Once again Cameron has devised a romance similar to Titanic's - an American grunt falls in love with a Na'vi princess - but this time with far more emotive power. Instead of embracing on a ship's prow, they ride their banshee steeds in ecstatic communion across the Pandoran sky. Think of them as the prince and princess of the world. Worthington, an Australian actor who had the second lead in the recent Terminator movie, has little of Leonardo DiCaprio's star power; but the resolve and good nature he radiates make Jake one of those ordinary heroes who rise to extraordinary heights. Saldana, though encased in CGI blue throughout the movie, manages to be the movie's driving force: yet again in a Cameron film, we find a strong woman seeking a man whose strength she can tap. But unlike the tryst between DiCaprio and Kate Winslet, this love affair has consequences. It is not a footnote to history; it makes history, as two species merge to save a planet. (Read: "King of the (Blue) World".)

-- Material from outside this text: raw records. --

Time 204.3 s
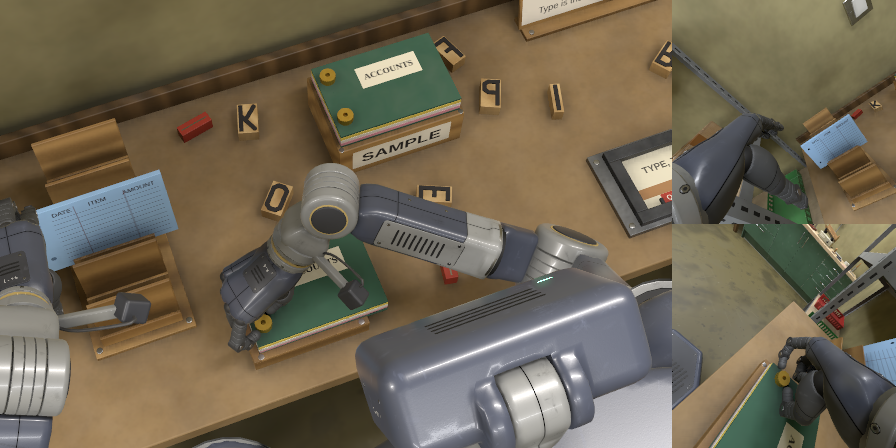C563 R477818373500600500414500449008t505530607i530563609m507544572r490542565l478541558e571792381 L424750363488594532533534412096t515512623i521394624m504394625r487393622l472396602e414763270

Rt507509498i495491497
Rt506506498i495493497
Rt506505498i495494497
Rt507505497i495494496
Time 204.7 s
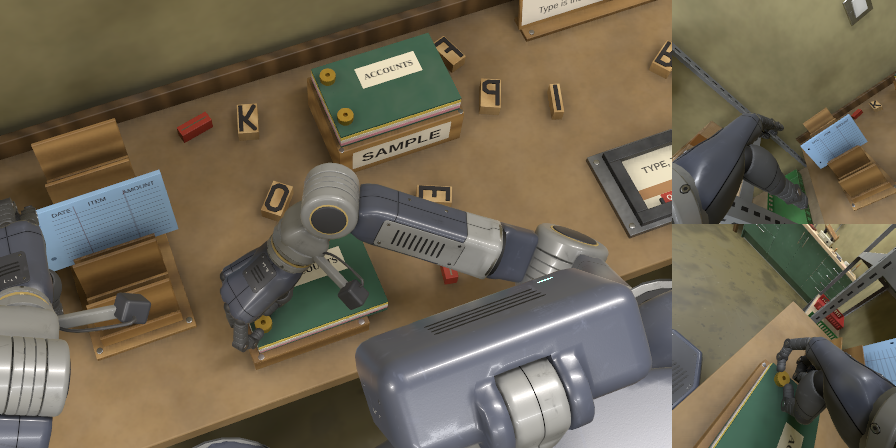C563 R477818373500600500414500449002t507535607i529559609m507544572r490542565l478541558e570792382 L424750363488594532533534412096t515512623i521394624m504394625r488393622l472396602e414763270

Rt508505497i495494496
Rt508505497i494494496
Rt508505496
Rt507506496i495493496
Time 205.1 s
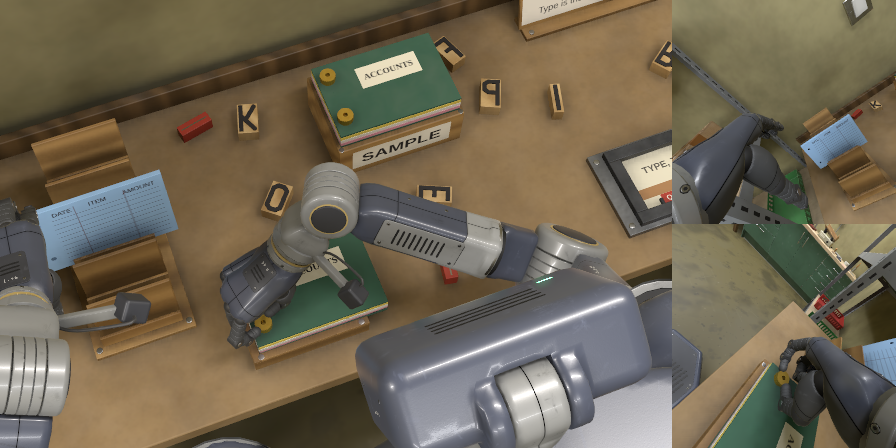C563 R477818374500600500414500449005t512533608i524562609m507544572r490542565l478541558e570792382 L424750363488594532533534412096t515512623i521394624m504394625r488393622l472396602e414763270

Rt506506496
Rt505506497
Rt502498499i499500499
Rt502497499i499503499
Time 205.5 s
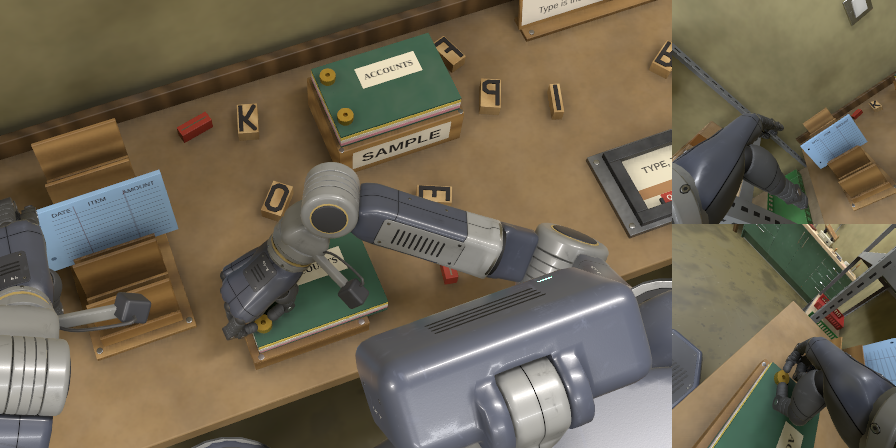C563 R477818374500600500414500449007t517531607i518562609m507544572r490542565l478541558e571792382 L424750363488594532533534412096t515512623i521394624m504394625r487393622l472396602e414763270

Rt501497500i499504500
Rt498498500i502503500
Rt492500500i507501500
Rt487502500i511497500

And by a planet, Cameron clearly means our planet. Among his activities in the dozen years since Titanic, the director made two underwater documentaries (Ghosts of the Abyss and Aliens of the Deep) that marked him as both an explorer and a conservationist. Avatar brings his social concerns to the surface. This is not only the most elaborate public-service commercial for those of the tree-hugger persuasion; it's also a call to save what we've got, environmentally, and leave indigenous people as they are - an argument applicable to the attempt of any nation (say, the U.S.) to colonize another land (say, Iraq or Afghanistan). The rooting interest in Avatar is for the Na'vi, and against the American ex-soldiers whose job it is to police the planet. When some of them die, in the battle that consumes the final third of this 2hr.42min. extravaganza, you're meant to cheer. And you will. (Read Techland on Avatar.)

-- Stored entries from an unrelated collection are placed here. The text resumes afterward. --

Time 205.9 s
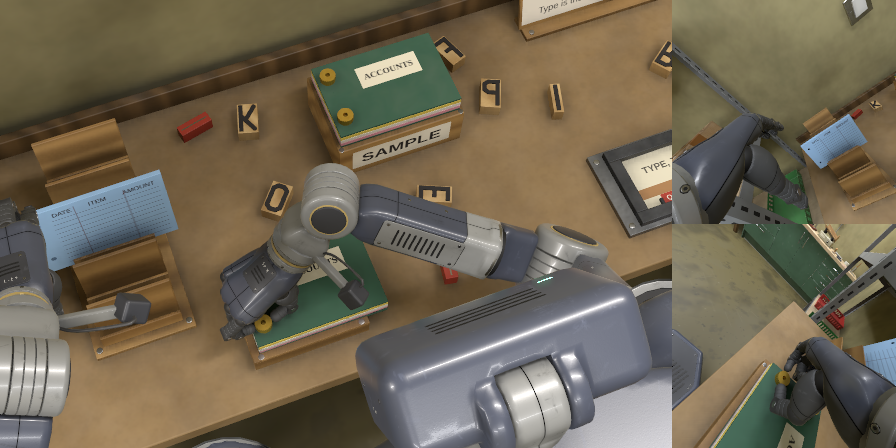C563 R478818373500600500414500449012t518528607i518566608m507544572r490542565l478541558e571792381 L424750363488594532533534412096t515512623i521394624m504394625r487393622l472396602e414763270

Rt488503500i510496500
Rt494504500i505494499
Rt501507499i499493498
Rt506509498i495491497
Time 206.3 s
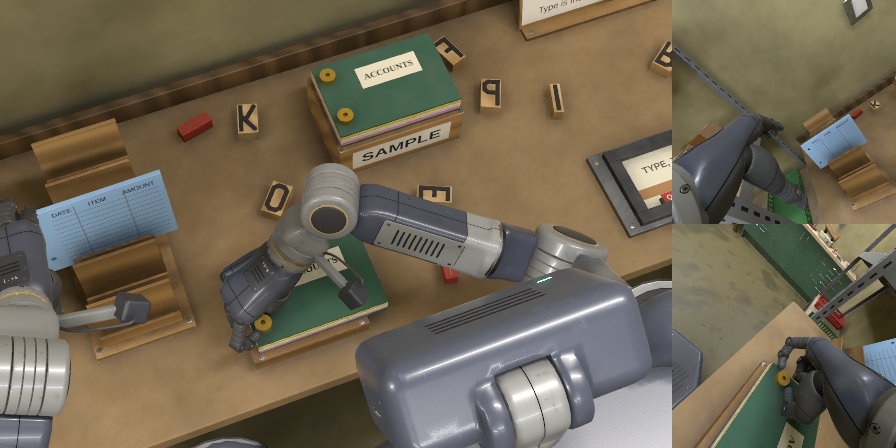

That climactic face-off is stage-managed for maximum thrills, as the creatures we met in the first part of the film join the Na'vi in opposing the rotten humans. But the supreme joy of Avatar is in its long central portion: a safari through the luscious landscape of Pandora. After all those years on the water (with Titanic) and underwater (with The Abyss and his two documentaries), Cameron has surfaced to put his vision of Pandora on screen. It's an impossible but completely plausible and seductive world that invites your total immersion. Don't resist it; sink in and fly with it. All Cameron asks is that you open your eyes.

Emphasis is of course mine and is not in the original copy.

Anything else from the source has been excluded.